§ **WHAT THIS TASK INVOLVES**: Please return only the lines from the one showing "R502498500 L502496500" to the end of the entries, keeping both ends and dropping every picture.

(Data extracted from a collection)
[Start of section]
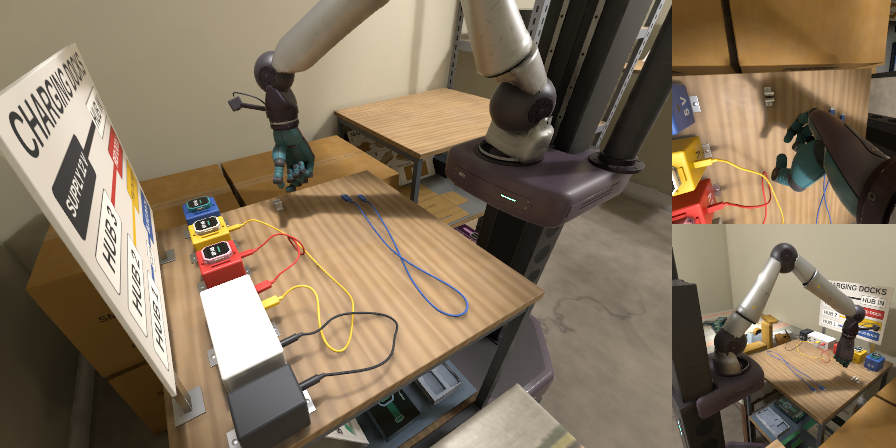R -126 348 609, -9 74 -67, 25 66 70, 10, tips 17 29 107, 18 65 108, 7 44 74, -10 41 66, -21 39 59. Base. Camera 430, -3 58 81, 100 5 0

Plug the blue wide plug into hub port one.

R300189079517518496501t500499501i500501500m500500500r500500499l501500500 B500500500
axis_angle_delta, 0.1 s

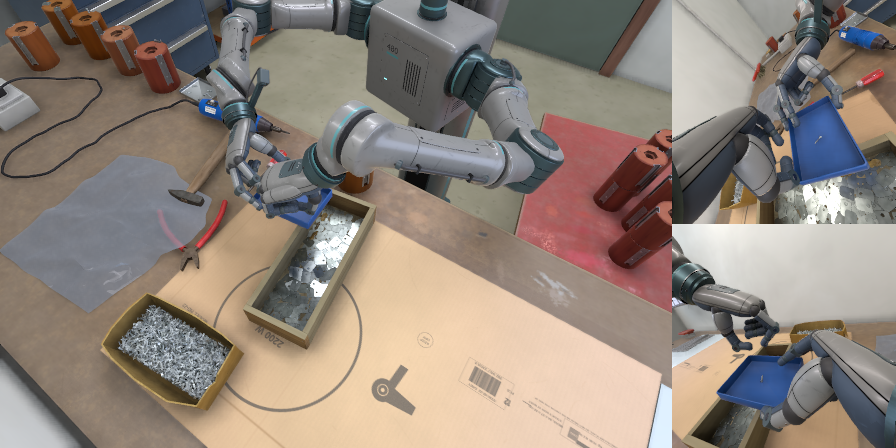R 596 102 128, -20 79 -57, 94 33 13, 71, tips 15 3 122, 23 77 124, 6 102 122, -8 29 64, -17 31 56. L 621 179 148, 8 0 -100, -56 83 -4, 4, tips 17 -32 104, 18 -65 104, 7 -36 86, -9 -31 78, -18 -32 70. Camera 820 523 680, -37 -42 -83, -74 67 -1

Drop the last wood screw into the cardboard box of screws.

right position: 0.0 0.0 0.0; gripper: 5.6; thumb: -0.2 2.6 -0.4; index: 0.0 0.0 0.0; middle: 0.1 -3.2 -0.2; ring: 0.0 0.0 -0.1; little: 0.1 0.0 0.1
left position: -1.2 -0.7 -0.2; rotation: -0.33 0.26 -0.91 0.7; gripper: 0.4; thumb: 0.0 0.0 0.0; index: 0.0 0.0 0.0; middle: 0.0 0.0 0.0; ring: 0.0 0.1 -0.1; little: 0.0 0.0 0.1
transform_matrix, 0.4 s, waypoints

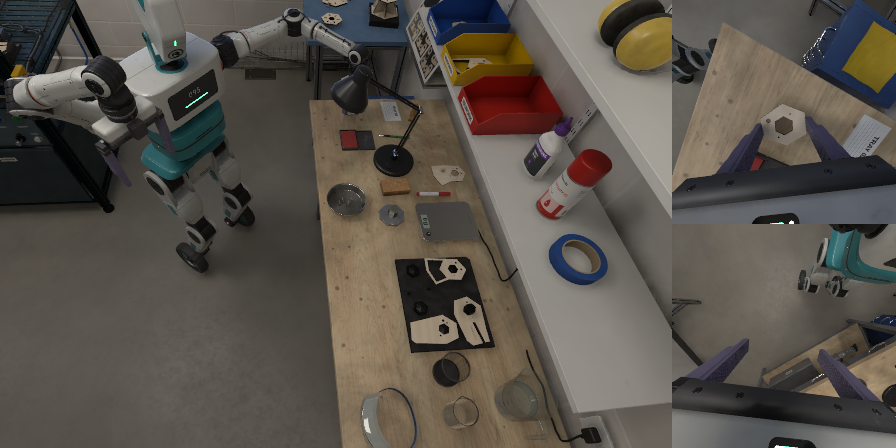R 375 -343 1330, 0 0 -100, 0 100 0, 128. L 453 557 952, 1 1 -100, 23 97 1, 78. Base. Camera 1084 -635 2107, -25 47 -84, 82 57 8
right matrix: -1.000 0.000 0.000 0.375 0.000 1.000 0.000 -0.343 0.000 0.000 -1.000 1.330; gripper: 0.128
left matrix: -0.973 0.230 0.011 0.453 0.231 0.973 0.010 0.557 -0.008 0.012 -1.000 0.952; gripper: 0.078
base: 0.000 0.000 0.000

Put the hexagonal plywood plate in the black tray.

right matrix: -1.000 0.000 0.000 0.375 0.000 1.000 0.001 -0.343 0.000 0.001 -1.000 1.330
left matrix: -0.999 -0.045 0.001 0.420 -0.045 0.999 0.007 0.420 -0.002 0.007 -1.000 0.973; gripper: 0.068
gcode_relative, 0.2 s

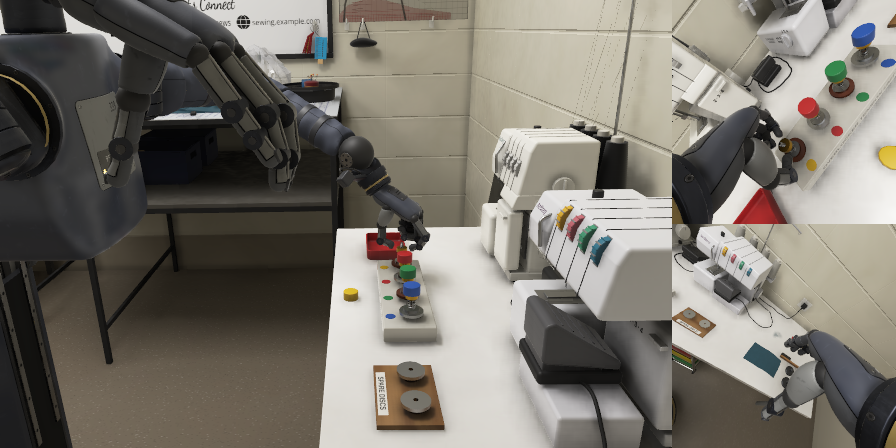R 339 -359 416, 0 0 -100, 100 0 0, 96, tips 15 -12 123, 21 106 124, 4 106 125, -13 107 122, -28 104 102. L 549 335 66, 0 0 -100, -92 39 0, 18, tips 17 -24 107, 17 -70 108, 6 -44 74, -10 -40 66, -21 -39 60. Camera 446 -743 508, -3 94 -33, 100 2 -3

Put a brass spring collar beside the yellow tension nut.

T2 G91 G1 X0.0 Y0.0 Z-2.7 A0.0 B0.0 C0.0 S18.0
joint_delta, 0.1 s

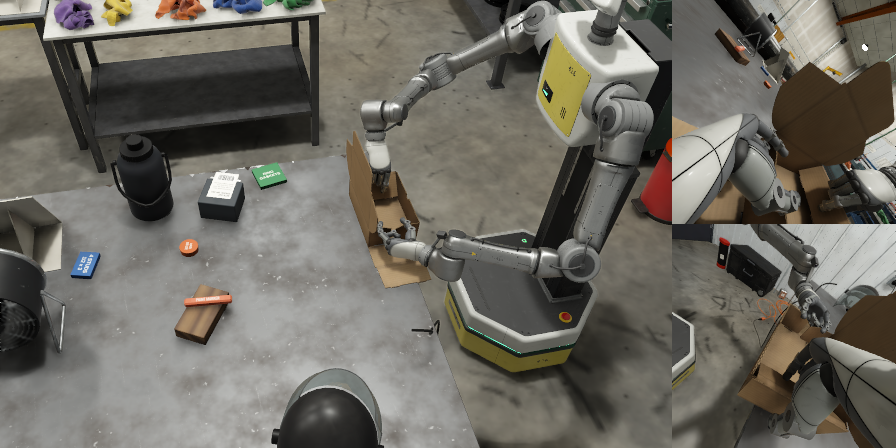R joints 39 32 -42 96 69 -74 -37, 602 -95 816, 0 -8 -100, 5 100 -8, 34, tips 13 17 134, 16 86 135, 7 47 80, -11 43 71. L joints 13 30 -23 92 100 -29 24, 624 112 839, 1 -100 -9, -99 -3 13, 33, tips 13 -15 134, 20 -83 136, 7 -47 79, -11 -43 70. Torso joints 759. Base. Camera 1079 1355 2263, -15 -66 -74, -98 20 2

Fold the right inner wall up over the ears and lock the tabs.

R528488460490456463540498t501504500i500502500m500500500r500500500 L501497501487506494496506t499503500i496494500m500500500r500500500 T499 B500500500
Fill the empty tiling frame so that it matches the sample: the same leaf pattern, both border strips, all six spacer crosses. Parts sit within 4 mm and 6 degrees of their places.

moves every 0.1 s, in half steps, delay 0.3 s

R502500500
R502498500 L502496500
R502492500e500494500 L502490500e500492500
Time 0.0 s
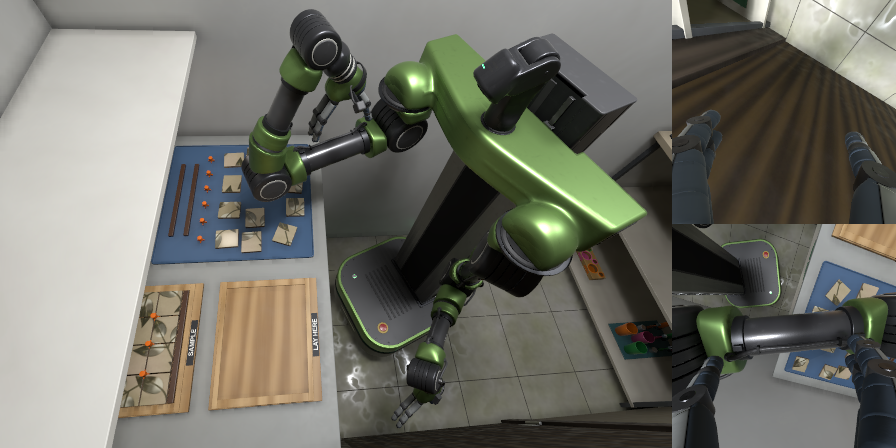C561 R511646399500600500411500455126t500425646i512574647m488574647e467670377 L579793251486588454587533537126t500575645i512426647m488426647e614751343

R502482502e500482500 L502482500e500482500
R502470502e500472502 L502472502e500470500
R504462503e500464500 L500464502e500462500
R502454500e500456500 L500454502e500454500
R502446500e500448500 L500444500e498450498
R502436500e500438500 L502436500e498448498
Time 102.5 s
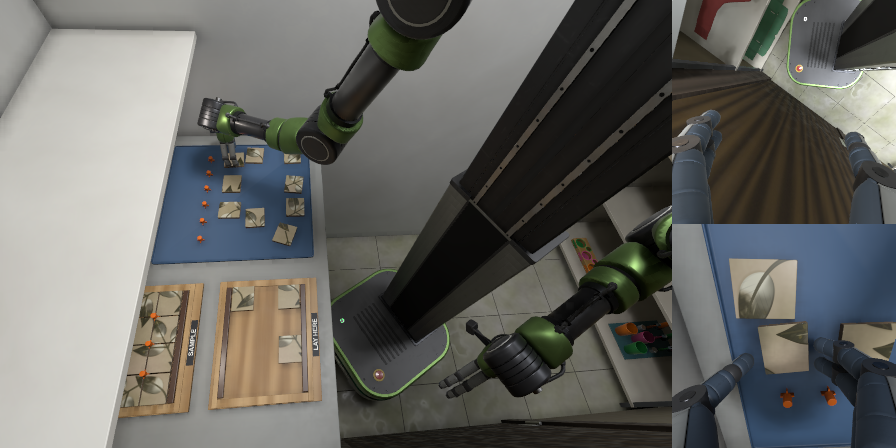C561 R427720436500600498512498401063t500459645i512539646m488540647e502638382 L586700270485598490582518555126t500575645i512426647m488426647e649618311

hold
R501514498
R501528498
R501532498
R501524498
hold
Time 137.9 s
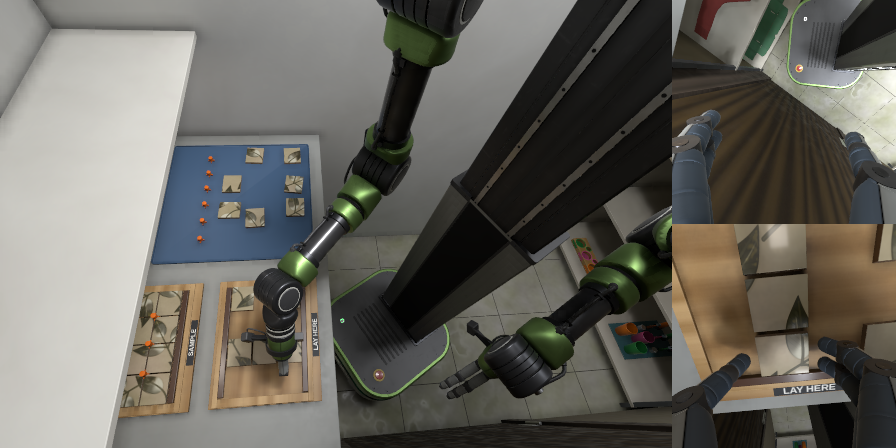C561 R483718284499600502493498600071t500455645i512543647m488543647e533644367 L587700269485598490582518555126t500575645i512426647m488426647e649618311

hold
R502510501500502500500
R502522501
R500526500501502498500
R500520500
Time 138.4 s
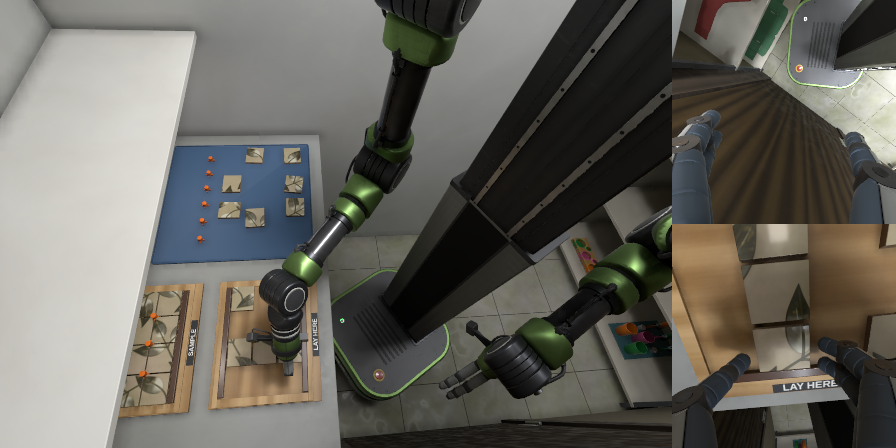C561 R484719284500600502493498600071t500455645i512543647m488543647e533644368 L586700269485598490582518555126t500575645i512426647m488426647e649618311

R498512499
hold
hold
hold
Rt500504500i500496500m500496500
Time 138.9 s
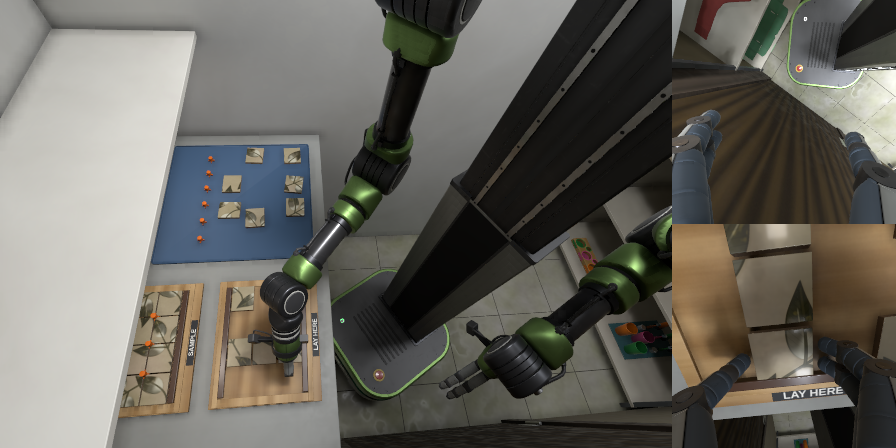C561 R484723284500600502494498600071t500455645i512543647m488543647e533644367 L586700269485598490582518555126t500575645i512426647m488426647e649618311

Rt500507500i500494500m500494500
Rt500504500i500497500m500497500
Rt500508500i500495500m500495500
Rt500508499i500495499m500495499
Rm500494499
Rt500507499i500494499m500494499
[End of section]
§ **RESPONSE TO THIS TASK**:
R502498500 L502496500
R502492500e500494500 L502490500e500492500
Time 0.0 s
C561 R511646399500600500411500455126t500425646i512574647m488574647e467670377 L579793251486588454587533537126t500575645i512426647m488426647e614751343

R502482502e500482500 L502482500e500482500
R502470502e500472502 L502472502e500470500
R504462503e500464500 L500464502e500462500
R502454500e500456500 L500454502e500454500
R502446500e500448500 L500444500e498450498
R502436500e500438500 L502436500e498448498
Time 102.5 s
C561 R427720436500600498512498401063t500459645i512539646m488540647e502638382 L586700270485598490582518555126t500575645i512426647m488426647e649618311

hold
R501514498
R501528498
R501532498
R501524498
hold
Time 137.9 s
C561 R483718284499600502493498600071t500455645i512543647m488543647e533644367 L587700269485598490582518555126t500575645i512426647m488426647e649618311

hold
R502510501500502500500
R502522501
R500526500501502498500
R500520500
Time 138.4 s
C561 R484719284500600502493498600071t500455645i512543647m488543647e533644368 L586700269485598490582518555126t500575645i512426647m488426647e649618311

R498512499
hold
hold
hold
Rt500504500i500496500m500496500
Time 138.9 s
C561 R484723284500600502494498600071t500455645i512543647m488543647e533644367 L586700269485598490582518555126t500575645i512426647m488426647e649618311

Rt500507500i500494500m500494500
Rt500504500i500497500m500497500
Rt500508500i500495500m500495500
Rt500508499i500495499m500495499
Rm500494499
Rt500507499i500494499m500494499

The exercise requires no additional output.